Maman sauve ses enfants et retourne seule en Ukraine pour sauver des chiens dans le besoin

Alors que de nombreux Ukrainiens évacuent leur pays en quête de sécurité, une femme courageuse a risqué sa vie pour sauver les chiens sans défense qui ont été laissés pour compte. Alors que les bombes russes pleuvent autour d’elle, Marina Dilly de Shelter Friend Ukraine travaille frénétiquement pour sauver les animaux errant dans les rues à la recherche de nourriture et d’un abri.

Elle a envoyé ses enfants en Pologne pour continuer son travail dans son refuge de Dnipro, qui est situé au centre de toutes les villes attaquées, avec l’aide d’un personnel dévoué. Marina a accueilli des centaines de chiens au cours des 13 derniers jours, mais elle craint de bientôt manquer de fournitures.

Elle a un besoin urgent de nourriture, de litière pour animaux de compagnie et de médicaments afin de continuer son travail, mais elle a peu accès à ces articles. «L’impact est un peu plus facile: nous nous adaptons aux nouvelles circonstances, et maintenant je suis malade à cause de tout le stress épouvantable et du manque de sommeil», a-t-elle expliqué.

«Il n’y a actuellement qu’une seule route menant aux frontières de l’UE depuis Dnipro, et elle est bondée de milliers d’automobiles. Les autres sont au milieu d’un conflit militaire.»

«La distance entre la Pologne, la Slovaquie et la Hongrie est de 1 200 à 1 350 kilomètres. Cela ne me dérange pas de conduire, mais nous ne pouvons pas voyager sur les grands axes ou de nuit, et l’attente à la frontière est maintenant de plus de 48 heures». Marina refuse de refuser un animal dans le besoin en cette période difficile, malgré ses obstacles et son espace limité, et elle a déjà au moins sept pouponnières pleines de chiots.

«Shelter Friend parvient à rester en vie.

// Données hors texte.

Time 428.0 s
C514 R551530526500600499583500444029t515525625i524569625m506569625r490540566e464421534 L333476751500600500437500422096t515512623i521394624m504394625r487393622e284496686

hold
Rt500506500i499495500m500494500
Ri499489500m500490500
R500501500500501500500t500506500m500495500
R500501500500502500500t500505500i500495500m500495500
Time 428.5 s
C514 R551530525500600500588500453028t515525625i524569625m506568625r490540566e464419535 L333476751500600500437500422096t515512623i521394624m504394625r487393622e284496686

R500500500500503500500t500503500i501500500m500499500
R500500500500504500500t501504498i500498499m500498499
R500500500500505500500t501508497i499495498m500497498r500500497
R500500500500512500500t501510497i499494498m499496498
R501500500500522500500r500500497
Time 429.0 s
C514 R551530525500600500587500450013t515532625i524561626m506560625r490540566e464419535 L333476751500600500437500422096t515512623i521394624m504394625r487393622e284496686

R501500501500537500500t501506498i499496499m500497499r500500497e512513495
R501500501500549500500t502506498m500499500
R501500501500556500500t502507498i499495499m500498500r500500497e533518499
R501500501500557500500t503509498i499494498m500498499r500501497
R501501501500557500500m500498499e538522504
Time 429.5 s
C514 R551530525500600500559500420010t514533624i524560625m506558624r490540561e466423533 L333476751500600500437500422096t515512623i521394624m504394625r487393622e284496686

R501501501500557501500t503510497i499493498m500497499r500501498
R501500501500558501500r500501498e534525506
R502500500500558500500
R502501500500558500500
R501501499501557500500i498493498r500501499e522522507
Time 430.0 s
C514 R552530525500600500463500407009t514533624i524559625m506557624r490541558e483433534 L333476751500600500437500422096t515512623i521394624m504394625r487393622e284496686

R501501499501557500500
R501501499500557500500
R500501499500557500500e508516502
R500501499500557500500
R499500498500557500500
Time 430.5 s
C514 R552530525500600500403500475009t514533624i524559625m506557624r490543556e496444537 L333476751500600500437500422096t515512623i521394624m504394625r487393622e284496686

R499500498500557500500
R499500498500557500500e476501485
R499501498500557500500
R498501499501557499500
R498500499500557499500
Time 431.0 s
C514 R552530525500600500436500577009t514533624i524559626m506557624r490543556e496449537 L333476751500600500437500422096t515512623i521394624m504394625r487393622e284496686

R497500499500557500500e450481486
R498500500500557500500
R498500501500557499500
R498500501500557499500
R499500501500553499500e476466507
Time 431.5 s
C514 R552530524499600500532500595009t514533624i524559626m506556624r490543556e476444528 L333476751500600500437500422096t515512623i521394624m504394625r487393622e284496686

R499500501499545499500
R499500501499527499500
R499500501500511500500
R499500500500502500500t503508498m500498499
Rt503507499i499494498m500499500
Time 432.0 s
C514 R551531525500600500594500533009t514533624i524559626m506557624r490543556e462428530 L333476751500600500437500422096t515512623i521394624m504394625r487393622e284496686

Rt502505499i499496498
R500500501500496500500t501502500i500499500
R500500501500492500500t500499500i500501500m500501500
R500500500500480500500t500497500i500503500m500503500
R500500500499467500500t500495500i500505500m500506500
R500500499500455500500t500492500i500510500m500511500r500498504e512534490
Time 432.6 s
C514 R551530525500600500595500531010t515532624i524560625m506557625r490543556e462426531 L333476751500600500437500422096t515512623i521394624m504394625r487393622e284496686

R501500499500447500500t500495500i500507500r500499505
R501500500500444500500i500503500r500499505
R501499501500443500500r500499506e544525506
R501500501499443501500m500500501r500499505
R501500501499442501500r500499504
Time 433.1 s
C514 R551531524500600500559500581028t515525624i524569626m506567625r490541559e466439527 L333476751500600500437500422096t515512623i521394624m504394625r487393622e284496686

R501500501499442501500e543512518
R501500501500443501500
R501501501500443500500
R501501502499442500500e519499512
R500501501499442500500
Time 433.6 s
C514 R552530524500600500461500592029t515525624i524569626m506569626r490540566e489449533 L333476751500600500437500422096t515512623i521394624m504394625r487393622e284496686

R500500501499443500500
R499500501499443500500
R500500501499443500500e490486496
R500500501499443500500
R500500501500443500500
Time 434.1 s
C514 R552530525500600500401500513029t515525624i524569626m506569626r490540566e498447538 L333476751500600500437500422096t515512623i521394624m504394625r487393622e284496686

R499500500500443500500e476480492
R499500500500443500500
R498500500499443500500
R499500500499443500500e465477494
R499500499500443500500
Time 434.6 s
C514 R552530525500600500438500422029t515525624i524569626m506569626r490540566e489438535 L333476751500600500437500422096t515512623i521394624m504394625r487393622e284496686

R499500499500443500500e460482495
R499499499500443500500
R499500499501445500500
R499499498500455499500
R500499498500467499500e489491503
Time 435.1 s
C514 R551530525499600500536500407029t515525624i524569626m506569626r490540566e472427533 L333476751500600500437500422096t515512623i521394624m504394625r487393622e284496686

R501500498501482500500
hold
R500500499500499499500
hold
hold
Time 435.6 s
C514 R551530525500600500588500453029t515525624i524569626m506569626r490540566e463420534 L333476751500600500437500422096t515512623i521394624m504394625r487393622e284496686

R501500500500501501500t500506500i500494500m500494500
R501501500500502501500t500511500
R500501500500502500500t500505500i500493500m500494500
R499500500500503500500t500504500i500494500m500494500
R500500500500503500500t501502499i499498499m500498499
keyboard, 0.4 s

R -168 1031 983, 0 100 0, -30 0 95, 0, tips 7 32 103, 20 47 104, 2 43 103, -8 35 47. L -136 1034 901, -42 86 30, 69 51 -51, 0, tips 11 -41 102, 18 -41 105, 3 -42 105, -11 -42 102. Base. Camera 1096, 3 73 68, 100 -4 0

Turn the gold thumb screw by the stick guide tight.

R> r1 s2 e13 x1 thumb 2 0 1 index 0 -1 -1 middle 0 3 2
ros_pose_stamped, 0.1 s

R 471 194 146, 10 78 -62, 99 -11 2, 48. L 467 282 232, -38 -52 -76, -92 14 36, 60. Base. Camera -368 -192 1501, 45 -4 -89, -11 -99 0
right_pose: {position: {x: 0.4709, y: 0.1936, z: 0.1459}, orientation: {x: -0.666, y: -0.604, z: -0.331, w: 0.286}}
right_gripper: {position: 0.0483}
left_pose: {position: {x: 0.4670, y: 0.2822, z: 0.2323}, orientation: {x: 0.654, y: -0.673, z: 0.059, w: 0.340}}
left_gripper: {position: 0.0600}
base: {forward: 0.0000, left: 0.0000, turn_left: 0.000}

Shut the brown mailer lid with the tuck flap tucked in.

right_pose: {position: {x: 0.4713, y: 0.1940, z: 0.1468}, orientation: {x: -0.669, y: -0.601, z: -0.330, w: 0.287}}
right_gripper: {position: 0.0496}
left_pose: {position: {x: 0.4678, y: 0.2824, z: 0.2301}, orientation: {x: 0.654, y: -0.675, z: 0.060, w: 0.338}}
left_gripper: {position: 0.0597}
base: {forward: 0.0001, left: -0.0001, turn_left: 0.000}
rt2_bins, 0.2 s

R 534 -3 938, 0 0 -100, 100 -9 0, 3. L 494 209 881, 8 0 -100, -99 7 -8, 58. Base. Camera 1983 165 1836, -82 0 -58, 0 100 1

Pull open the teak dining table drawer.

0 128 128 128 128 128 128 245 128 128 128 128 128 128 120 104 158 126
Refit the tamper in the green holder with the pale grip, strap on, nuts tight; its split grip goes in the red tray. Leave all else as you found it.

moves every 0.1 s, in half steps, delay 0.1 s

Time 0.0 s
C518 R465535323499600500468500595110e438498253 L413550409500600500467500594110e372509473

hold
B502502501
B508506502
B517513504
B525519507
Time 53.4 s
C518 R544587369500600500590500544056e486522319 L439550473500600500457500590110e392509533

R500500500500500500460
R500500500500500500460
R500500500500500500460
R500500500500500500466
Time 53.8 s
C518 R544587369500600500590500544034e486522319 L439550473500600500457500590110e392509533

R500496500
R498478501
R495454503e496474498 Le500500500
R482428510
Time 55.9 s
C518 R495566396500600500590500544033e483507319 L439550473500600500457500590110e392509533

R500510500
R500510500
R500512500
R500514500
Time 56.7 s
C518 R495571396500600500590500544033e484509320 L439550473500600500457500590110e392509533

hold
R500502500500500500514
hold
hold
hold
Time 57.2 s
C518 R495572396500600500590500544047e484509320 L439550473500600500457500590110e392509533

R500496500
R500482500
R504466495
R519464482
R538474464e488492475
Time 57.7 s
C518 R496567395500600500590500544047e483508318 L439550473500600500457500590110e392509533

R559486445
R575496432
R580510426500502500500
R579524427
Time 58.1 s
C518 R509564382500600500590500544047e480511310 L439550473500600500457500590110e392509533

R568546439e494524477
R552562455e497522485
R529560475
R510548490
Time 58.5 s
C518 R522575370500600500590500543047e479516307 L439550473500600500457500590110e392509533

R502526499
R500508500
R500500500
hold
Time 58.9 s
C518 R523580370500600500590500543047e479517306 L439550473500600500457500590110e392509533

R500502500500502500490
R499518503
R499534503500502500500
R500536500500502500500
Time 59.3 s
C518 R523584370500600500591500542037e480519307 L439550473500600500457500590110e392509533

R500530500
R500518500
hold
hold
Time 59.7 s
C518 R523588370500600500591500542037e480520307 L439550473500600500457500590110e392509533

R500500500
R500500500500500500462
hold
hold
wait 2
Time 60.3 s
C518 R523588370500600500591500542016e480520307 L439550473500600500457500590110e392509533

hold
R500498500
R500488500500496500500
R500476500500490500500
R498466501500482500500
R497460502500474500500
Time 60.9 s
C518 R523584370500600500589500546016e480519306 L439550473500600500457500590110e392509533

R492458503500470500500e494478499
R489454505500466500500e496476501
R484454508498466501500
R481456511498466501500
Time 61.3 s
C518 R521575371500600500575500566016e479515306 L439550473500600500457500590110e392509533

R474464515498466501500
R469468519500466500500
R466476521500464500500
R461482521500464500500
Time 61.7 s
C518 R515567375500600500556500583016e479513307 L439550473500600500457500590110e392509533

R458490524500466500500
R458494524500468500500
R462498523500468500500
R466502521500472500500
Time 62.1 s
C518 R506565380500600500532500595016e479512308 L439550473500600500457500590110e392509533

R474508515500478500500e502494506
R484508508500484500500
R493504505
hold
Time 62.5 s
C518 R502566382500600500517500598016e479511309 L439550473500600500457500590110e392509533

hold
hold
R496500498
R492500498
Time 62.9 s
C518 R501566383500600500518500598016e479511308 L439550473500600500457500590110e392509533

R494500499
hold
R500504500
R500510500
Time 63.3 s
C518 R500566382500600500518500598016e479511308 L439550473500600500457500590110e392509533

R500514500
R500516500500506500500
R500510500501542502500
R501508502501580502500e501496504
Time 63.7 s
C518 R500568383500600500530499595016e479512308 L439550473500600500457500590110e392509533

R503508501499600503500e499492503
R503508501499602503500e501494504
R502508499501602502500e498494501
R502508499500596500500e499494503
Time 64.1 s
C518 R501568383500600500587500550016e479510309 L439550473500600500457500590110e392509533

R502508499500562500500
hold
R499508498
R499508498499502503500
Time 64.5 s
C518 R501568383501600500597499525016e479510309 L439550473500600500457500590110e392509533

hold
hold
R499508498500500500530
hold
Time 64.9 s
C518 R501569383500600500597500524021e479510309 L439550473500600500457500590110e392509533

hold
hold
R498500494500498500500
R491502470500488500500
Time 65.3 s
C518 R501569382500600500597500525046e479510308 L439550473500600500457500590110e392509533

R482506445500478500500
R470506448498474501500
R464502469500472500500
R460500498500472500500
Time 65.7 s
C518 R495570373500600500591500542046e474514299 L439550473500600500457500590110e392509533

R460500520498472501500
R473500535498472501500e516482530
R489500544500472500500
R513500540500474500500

Maintenant, je récupère tous les animaux que les gens laissaman sauve ses enfants et retourne seule en Ukraine pour sauver des chies ent dans les rues. Nous sommes débordés, mais nous continuons à aider».

Marina affirme qu’un nombre alarmant de ses chiens récupérés sur elle ont péri des blessures qu’ils ont acquises dans la rue en raison d’un manque d’accès aux soins vétérinaires. La Roumanie, la Pologne et la Hongrie, toutes voisines, ont assoupli leurs interdictions, et le gouvernement polonais paie même la pension pour animaux de compagnie et les vaccins.